Could a nasal shot of hormones make a person more compassionate and less socially awkward? That’s the thinking behind new research from scientists at the Mt. Sinai School of Medicine in New York. Psychiatrist Eric Hollander and psychologist Jennifer Bartz found that inhaling oxytocin, a hormone that occurs naturally in the body, could alleviate the more debilitating symptoms of autism: an inability to recognize emotion, a failure to connect with the world, and a tendency toward repetitive, obsessive behaviors. Children with autism have low blood levels of oxytocin, which could explain their poor social skills. The work could help not only the one in 150 children afflicted by the illness in the U.S. but also perhaps the millions of people who suffer from social phobias.

Bartz and Hollander’s research is one of several recent inroads to understanding the role of oxytocin in emotional transactions. In pregnant women, the hormone circulates widely throughout the body, producing contractions in the uterus and stimulating milk production. Researchers have long theorized that it may also play a role in emotional development and bonding.

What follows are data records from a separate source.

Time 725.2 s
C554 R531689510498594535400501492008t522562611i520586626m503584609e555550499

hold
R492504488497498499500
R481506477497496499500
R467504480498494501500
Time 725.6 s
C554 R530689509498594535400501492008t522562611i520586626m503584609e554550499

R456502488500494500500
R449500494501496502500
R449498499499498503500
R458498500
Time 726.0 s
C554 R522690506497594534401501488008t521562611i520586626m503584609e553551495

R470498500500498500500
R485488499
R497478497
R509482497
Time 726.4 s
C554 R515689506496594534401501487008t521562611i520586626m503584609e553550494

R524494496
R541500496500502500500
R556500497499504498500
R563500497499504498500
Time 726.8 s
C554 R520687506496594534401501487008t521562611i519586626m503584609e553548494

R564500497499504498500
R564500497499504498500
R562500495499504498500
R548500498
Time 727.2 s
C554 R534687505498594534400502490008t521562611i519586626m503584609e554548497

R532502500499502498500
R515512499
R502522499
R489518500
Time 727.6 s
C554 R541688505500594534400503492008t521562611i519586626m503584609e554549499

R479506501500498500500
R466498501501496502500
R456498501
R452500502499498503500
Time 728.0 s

The hormone’s ability to enhance social attachment is best documented in mouse-like rodents called voles. In 1994, Emory University scientist Larry Young found that antisocial montane voles are unable to process oxytocin in brain regions associated with social bonding, unlike their more agreeable cousins, prairie voles. But when Young blocked prairie voles’ oxytocin receptors, they became as unfriendly and socially withdrawn as montane voles.
His work has provided the framework for human studies. Gregor Domes, a psychiatrist at the University of Rostock in Germany led a study in which he gave synthetic oxytocin to healthy men without autism and then showed them pictures of people whose faces were blocked out except for their eyes. Study participants on oxytocin were able to recognize emotion by studying the eyes, performing the task much better than men given a placebo. Next, Domes plans to determine if the hormone produces a similar effect in autistic patients.
The days of prescription empathy, however, are still several years away. For one thing, researchers need to compile more safety data and test the hormone in children, who would most benefit from early intervention. For the Mt. Sinai team, the next step is to enroll 20 patients in a six-week trial, with the goal of publishing results in two years. If that study is successful, a much larger one will follow. “Right now,” Young says, “we are only seeing the tip-of-the-iceberg effects of oxytocin. It’s a very exciting possibility.”